Да я и сам не ожидал такого эффекта от своего выступления. Образовалась даже небольшая очередь из желающих лично высказать мне респект, как говорили тинейджеры будущего. Хорошие все же люди работают на наших заводах. Неплохо бы про них книгу написать, этакий производственный роман, или даже фильм снять, если выучусь на режиссера. Только не тягомотину про трудовой подвиг каждый день и пятилетку за три года, а что-нибудь с лихо закрученным сюжетом, где главный герой – человек от сохи. Хотя это уже колхозник, а я тут про заводы снимать кино собрался. Ничего, и до колхозников доберемся. А пока можно состряпать что-нибудь вроде «Москва слезам не верит», где тебе и любовь, и производство. Только пусть уж свою «Москву…» сам Меньшов и снимает, не уверен, что у меня получится так же здорово, недаром фильм получил «Оскар».

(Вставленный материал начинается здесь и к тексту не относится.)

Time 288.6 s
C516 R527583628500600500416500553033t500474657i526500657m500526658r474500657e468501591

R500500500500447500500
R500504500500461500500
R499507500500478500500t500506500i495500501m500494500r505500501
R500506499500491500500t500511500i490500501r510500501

Смущенный замдиректора проводил меня теперь уже в обратную сторону, за проходную, и на прощание сунул без всяких бланков и росписей в конверте две четвертных купюры. Хотел было благородно отказаться, но затем подумал, что все ж таки честно заработанные, поблагодарил и спрятал деньги в карман. По пути домой купил возле Пушкинской площади большой букет алых роз. Давненько что-то я не делал Валентине подарков, а сегодня у меня хорошее настроение, так почему бы супруге не сделать приятное.

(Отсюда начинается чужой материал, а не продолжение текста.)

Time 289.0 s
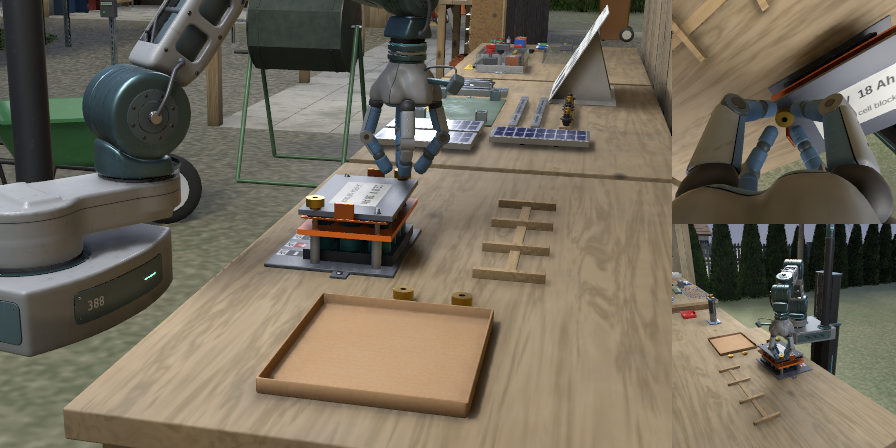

Направляясь от торговца цветами к стоянке, невольно обратил внимание на парочку нежно воркующих молодых людей возле памятника Александру Сергеевичу. Все бы ничего, только эти ребята были одного пола, то бишь мужского. Вспомнилось где-то вычитанное, что в советские времена столичные геи собирались именно на Пушкинской площади. Похоже, эта парочка была как раз из той оперы. Может быть, меня и обвинят в гомофобии, но со стороны происходящее смотрелось препротивно, они разве что не целовались прилюдно. В чем-то я был согласен с советским законодательством, считавшим гомосексуализм уголовно-наказуемым деянием. Хотя, конечно, по мне если уж так приспичит, то трахайтесь на здоровье, только делайте это так, чтобы тараканы в вашей квартире об этом не знали. Надеюсь, не доживу до того времени, когда в нашей стране разрешат проводить гей-парады, хотя вроде и в 2015-м любителей однополой любви, мечтавших провести в России хоть одно такое шествие, мягко посылали на три ими любимые буквы. Ладно, хорошо, хоть ко мне не пристают, не симпатичный, наверное.
– Привет! Это не мне цветы?
Я обернулся и немного оторопел. Передо мной, в модном плаще и сапожках на высоком каблуке, стояла ни кто иная, как Лена Цеплякова. С момента первой и последней нашей встречи она словно бы еще больше похорошела. И эта родинка над губой так призывно манила… Усилием воли я стряхнул с себя накатившее оцепенение.
– Привет, Лена! Вообще-то жене покупал, но раз уж состоялась такая встреча, то могу разориться и еще на один букет. Держи.
– Ну нет уж, раз жене купил – так ей и вези, – улыбнулась она, не принимая цветы. – Ты сильно торопишься? А то могли бы посидеть вон в том кафе, там классные пирожные делают. Понимаю, что нужно следить за фигурой, но как прохожу мимо – не могу удержаться, чтобы не зайти.